Palin's Private E-Mail Hacked
Bloggers have alleged that David Kernell, 20, is the one who has claimed responsibility for breaking into the Alaska governor's e-mail account. (Background and snarking via- Metafilter)

Zounds! New "Dit-Dah" Lingo of Telegraph Operators Threatens Standard English! ;-)
I doubt that many visor-wearing telegraph operators or gin-soaked news-hacks found themselves accidentally writing "dit-dit-dah-dah" or "in this reporter's opinion" in a letter home to mum. (Also... how should journalists treat text messages? Quote them letter-for-letter, thus making the users look illiterate? Translate them to standard English, thus changing the tone? Discuss)

Tools for Coping with the Flood of Words
Some people are turning to filters such as YouTube Comment Snob, or they are balancing the benefits of a truly open society with the benefits of discouraging bad behavior (thus trolls may find their posts disemvoweled).
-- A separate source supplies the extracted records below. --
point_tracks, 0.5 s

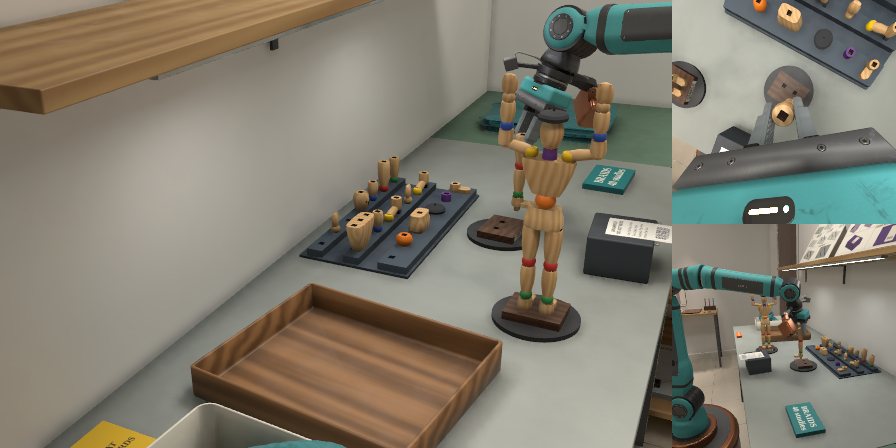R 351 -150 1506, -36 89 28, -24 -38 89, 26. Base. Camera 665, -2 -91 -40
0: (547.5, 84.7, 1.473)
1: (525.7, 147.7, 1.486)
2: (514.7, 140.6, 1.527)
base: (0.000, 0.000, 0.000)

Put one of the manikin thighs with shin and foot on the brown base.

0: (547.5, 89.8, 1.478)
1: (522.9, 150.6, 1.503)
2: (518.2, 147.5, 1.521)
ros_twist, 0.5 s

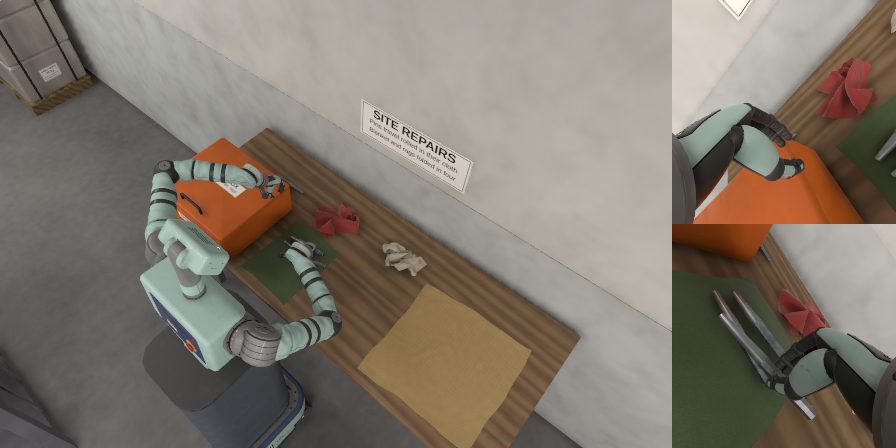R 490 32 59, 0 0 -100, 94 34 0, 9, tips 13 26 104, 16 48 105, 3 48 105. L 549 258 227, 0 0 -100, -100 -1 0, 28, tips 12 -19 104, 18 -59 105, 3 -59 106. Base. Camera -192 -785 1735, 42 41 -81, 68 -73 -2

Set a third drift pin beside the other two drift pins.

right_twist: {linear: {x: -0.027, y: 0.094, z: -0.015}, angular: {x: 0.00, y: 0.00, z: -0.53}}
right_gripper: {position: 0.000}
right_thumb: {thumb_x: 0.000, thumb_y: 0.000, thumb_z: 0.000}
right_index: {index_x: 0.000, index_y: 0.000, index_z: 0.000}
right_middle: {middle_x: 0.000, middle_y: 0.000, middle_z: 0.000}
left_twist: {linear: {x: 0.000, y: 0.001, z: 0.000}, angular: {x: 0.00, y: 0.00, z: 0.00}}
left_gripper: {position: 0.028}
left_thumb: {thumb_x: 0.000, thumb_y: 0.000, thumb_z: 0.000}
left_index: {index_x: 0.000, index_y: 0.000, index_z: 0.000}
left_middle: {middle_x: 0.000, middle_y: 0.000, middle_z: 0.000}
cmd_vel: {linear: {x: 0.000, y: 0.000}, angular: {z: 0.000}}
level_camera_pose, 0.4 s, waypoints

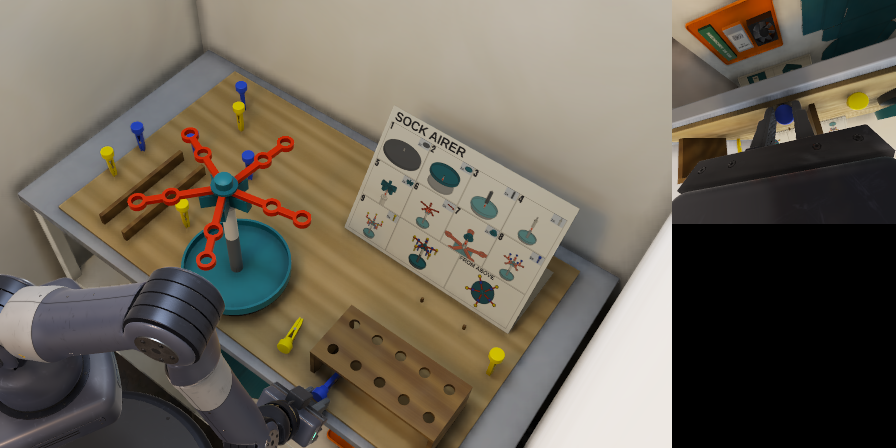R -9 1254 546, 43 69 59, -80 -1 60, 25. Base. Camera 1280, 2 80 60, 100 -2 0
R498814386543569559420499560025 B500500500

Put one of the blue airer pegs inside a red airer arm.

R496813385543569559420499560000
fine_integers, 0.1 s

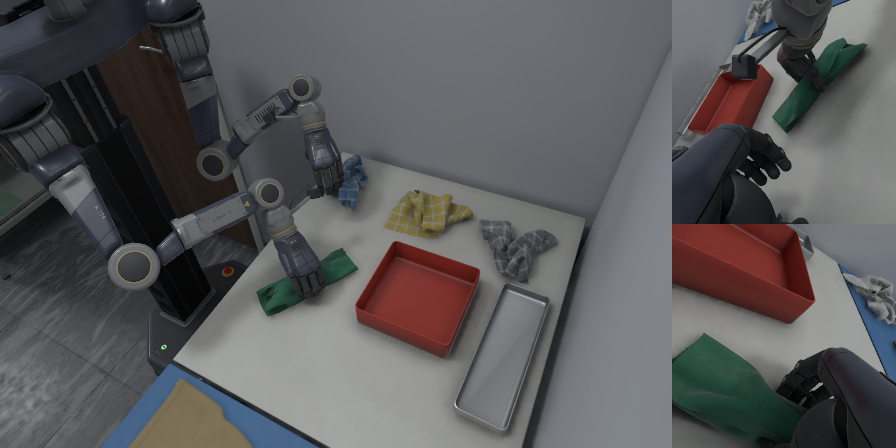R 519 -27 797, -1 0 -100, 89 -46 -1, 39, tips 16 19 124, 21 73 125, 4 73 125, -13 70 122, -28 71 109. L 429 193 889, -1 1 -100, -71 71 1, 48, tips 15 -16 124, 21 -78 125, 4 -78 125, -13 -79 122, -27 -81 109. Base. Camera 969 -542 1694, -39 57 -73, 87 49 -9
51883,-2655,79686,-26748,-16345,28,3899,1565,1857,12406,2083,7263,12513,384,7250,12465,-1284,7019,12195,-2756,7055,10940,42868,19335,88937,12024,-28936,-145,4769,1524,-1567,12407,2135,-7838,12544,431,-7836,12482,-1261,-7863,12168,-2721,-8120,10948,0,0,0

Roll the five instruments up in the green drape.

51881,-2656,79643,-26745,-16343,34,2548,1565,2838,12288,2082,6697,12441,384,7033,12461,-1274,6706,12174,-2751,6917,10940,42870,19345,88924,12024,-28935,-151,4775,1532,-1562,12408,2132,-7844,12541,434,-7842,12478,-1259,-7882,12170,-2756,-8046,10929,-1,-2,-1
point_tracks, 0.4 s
Assessment of Online Writing
Learning in the Webiverse: How Do You Grade a Conversation? (See also, Evaluating Blogging; compare a blogging rubric from several years ago to how I now introduce blogging and the portfolio assignments -- see this example from another class.)

Old Media Mocks Mariotti's Newfound Disdain for Newspapers
High-profile ports columnist Jay Mariotti, who dramatically quit the Sun-Times, saying newspapers are a dying industry, seems to have fallen in love with the Web. His former old media comrades aren't buying it. (Ebert; Deluca)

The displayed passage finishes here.